Children show marked improvements in executive functioning (EF) between 4 and 7 years of age. In many societies, this time period coincides with the start of formal school education, in which children are required to follow rules in a structured environment, drawing heavily on EF processes such as inhibitory control. This study aimed to investigate the longitudinal development of two aspects of inhibitory control, namely response inhibition and response monitoring and their neural correlates. Specifically, we examined how their longitudinal development may differ by schooling experience, and their potential significance in predicting academic outcomes. Longitudinal data was collected in two groups of children at their homes. At T1, all children were roughly 4.5 years of age and neither group had attended formal schooling. One year later at T2, one group (P1, n = 40) had completed one full year of schooling while the other group (KG, n = 40) had stayed in kindergarten.

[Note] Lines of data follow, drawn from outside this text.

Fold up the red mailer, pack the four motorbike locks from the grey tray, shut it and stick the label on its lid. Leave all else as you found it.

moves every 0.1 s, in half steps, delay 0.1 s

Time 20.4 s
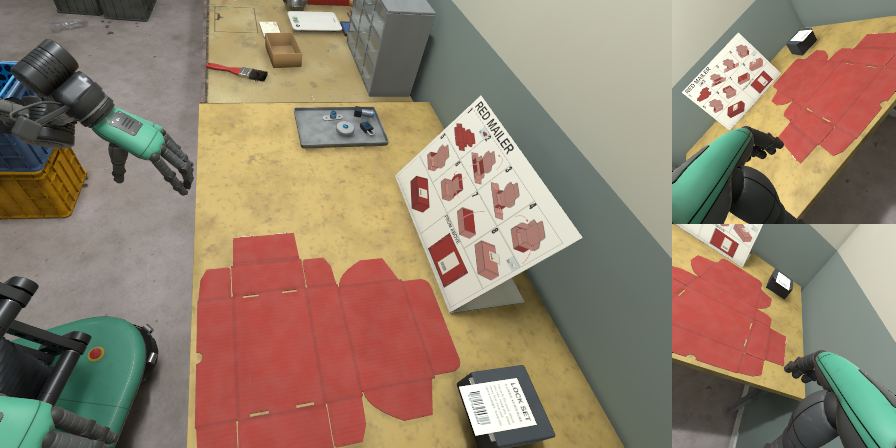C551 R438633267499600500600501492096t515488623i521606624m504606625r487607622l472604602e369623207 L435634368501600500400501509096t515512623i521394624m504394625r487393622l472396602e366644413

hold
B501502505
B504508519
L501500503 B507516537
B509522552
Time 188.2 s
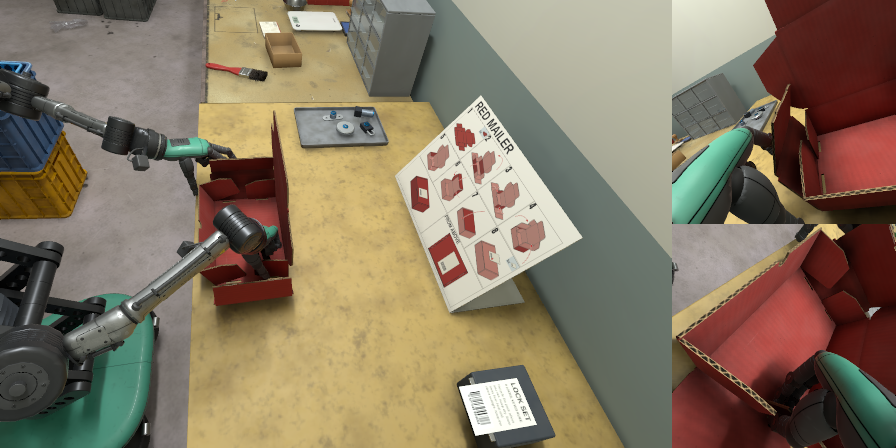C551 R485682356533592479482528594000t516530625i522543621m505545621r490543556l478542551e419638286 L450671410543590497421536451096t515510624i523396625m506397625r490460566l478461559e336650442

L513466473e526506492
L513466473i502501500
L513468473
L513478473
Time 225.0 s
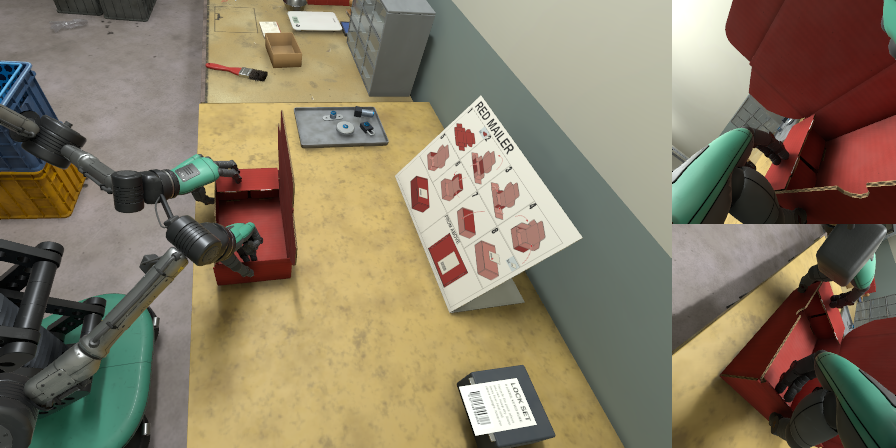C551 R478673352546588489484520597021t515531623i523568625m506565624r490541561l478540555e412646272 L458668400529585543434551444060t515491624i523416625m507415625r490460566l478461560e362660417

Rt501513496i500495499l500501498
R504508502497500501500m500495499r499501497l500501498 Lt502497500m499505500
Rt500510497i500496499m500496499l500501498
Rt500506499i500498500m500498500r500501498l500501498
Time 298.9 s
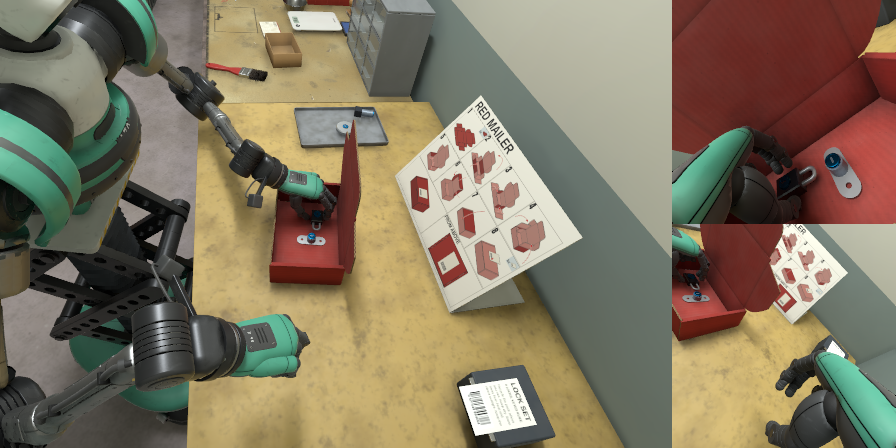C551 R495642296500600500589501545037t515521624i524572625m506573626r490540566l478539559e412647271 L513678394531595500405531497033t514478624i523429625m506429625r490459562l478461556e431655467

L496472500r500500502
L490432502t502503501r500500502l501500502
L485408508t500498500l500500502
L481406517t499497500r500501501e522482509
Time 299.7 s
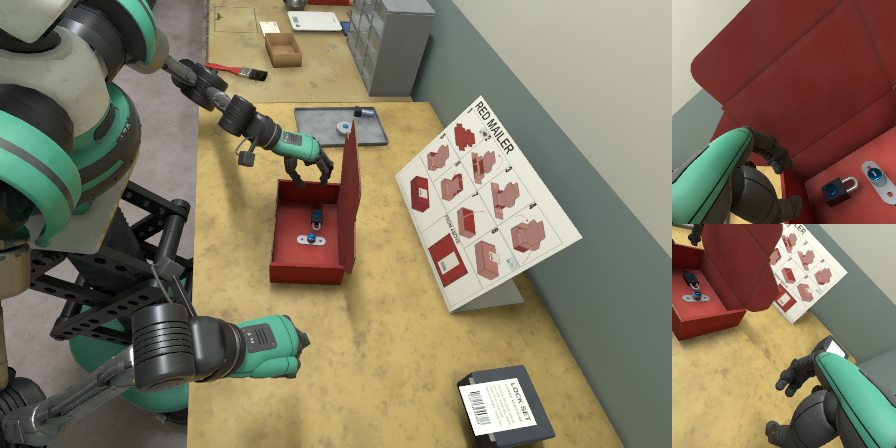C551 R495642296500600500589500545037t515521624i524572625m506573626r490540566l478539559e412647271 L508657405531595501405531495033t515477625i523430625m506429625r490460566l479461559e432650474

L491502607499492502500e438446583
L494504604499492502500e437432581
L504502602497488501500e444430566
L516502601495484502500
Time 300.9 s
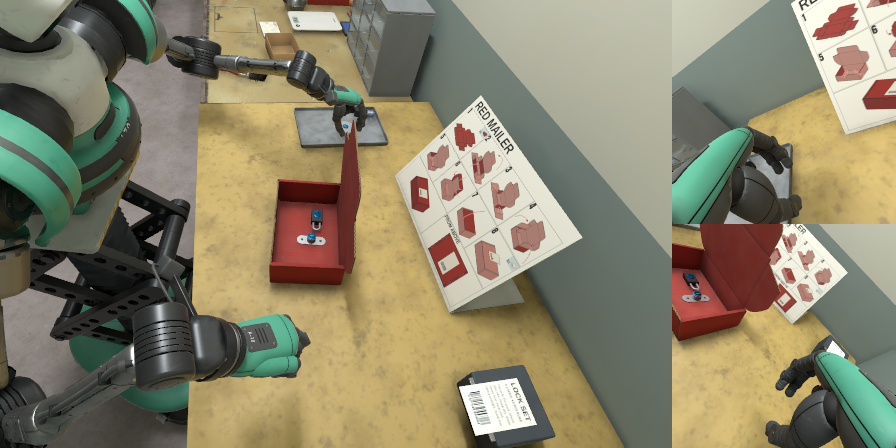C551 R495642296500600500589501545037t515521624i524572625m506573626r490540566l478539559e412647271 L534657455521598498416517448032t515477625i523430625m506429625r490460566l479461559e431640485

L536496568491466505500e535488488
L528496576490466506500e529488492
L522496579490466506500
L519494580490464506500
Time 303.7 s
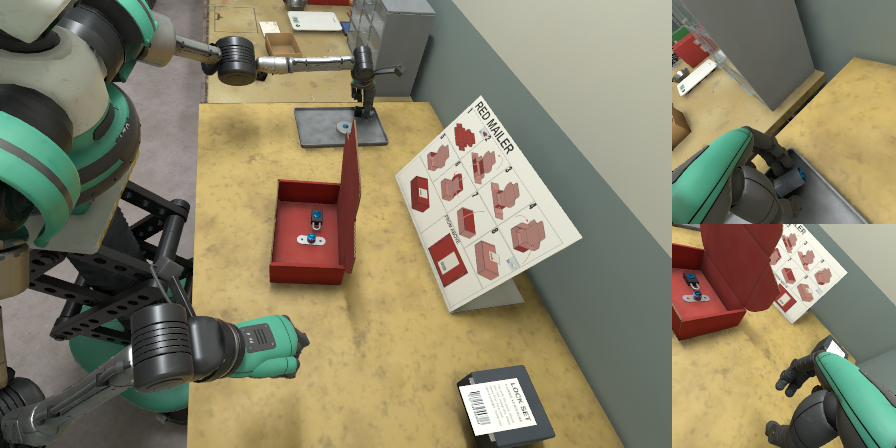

Behavioural and brain activation data (measured with functional near-infrared spectroscopy, fNIRS) in response to a Go/No-Go task and measures of academic achievement were collected. We found that P1 children, compared to KG children, showed a greater change over time in activation related to response monitoring in the bilateral frontal cortex. The change in left frontal activation difference showed a small positive association with math performance. Overall, the school environment is important in shaping the development of the brain functions underlying the monitoring of one own’s performance.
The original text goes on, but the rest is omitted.